Author: Georgios Damaskinos (georgios.damaskinos@gmail.com)
SwIFT is a recommender introduced in Capturing the Moment: Lightweight Similarity Computations that employs a new similarity metric, namely I-SIM. A secondary application of I-SIM, namely I-TRUST (presented in the same paper), can be found here.
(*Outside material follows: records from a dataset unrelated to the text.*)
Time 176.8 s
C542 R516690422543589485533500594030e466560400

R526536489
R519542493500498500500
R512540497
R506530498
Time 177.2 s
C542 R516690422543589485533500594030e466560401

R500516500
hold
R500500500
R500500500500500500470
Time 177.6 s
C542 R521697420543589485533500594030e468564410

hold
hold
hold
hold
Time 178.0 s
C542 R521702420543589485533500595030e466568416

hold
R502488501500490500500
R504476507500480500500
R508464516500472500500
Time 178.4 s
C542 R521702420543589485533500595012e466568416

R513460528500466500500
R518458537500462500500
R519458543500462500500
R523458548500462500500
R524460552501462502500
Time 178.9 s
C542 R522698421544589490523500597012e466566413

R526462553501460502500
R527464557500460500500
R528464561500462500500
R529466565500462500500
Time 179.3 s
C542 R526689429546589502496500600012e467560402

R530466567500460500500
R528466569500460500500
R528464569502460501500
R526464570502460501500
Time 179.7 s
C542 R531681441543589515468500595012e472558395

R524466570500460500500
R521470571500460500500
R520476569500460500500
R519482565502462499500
The following steps evaluate SwIFT on the MovieLens100K dataset with a test set of 100 ratings.
- Setup
- Ubuntu 18.04.3 LTS
- Python 3.7
- Java 1.8.0_77
- spark-2.4.5-bin-hadoop2.7
- apache-cassandra-3.11.6
sudo apt-get install bc
- Export variables:
- JAVA_HOME
- SPARK_HOME
- CASSANDRA_HOME
- Setup cluster:
cd utils/ RUN_TESTS=1 bash deploy_cluster.sh STANDALONE /path/to/spark_localdir/
- Shutdown cluster:
cd utils/ bash stop_cluster.sh STANDALONE
- Download and extract the MovieLens100K dataset
- Parse dataset:
python parsers/movielensParser.py ml-100k/u.data dataset.csv bash parsers/splitter.sh dataset.csv ./ 100
- Deploy SwIFT
bash local_deploy.sh trainingSet.csv testSet.csv 5 10 0 100 1 9995 /path/to/log
SwIFT consists of two main components:
- Frontend
- Accumulates the ratings in microbatches and sends them to the backend
- Provides recommendations to users and computes CTR and recall
- Backend
- Bootstraps (if necessary) the database
- Incrementally updates the database given the microbatches that the frontend sends
- Logs latency measurements and computes the RMSE
More detailed information is available in the paper.